Se ha vuelto un lugar común afirmar que Juan Carlos I ha hecho más por demoler la monarquía que todos los antimonárquicos juntos a lo largo de décadas. No solo Juan Carlos I: desde las trapisondas que llevaron a prisión a Iñaki Urdangarin, pasando por el disfrute por varios miembros de la familia de unas tarjetas opacas sufragadas por un magnate mexicano, la Corona se encuentra en un remolino del que no logra salir pese a los esfuerzos hercúleos de los muchos cortesanos del mundo político y empresarial por proteger la institución de las turbulencias. Y, por la razón que fuere, Felipe VI no ha logrado reencauzar la institución que encabeza, pese a algunas medidas, sin duda difíciles para cualquier hijo, que ha tomado para distanciarse de su padre. Invocar los barómetros del CIS para argumentar que el debate sobre la monarquía no preocupa a la gente es tramposo: resulta apenas natural que muy pocos citen la monarquía cuando se les pregunta cuáles son los tres principales problemas del país, teniendo sobre el cogote la pandemia, la crisis económica y el paro. Si tan convencidos están de que el tema no interesa a la sociedad, ¿por qué no recuperan la pregunta específica sobre la Corona que suprimieron hace casi siete años y se sale definitivamente de dudas?

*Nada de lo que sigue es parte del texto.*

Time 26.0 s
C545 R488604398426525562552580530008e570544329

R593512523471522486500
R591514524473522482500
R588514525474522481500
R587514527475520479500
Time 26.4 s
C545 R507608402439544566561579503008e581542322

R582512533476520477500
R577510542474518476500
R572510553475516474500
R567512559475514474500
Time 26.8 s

Pero todo ello no es lo peor, por peregrina que pueda parecer esta afirmación. Si la crisis de la Corona no se resuelve con inteligencia y respeto a las reglas democráticas, acabará arrastrando, como de hecho ya ha empezado a suceder, a otras instituciones. Un país no se puede permitir que los ciudadanos pierdan la confianza en el Fisco, menos aún en una coyuntura de extrema dificultad económica para la mayoría de la población. O que duden de la integridad del organismo responsable de defender ante la justicia los intereses del Estado. O que contemplen impasibles, como si fuese un juego, los malabarismos de su gobierno para defender lo indefendible. Muchos se preguntan, entre otras cosas, por qué Juan Carlos I aún mantiene el título de emérito que le inventó mediante Real Decreto el Gobierno de Rajoy, cuando, según coinciden algunos juristas, se le podría retirar por el mismo procedimiento administrativo.

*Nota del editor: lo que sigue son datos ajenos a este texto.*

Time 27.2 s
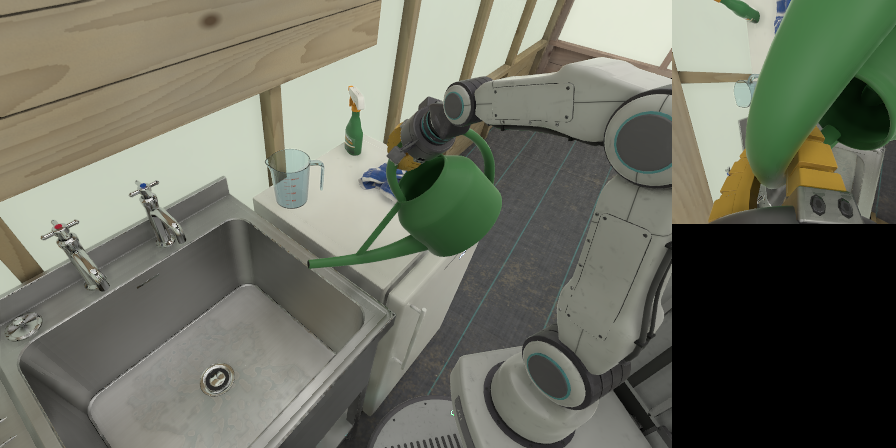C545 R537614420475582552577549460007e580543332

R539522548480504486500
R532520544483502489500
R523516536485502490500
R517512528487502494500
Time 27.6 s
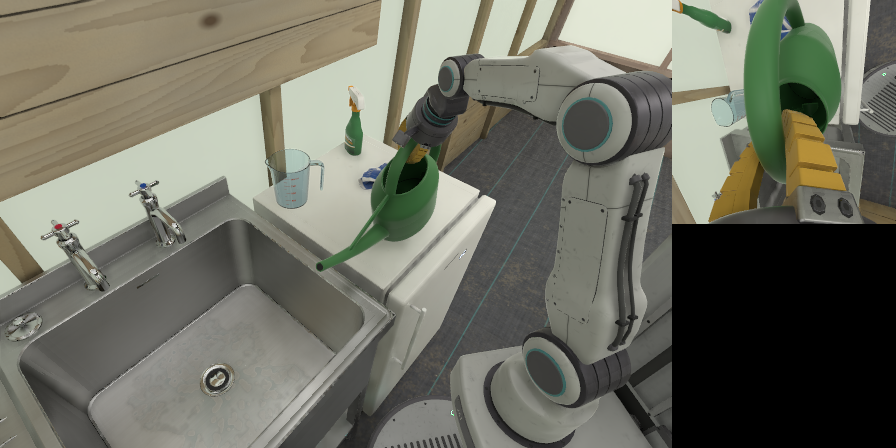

No. Los ataques más feroces contra las instituciones no provienen de los que nos pretenden hacer creer desde ciertos círculos de poder, sino de las propias entrañas del establecimiento. Y eso que no he tocado en esta columna el secuestro del poder judicial por parte del Partido Popular, atemorizado ante la avalancha de sentencias sobre sus escándalos particulares de corrupción que vienen en camino.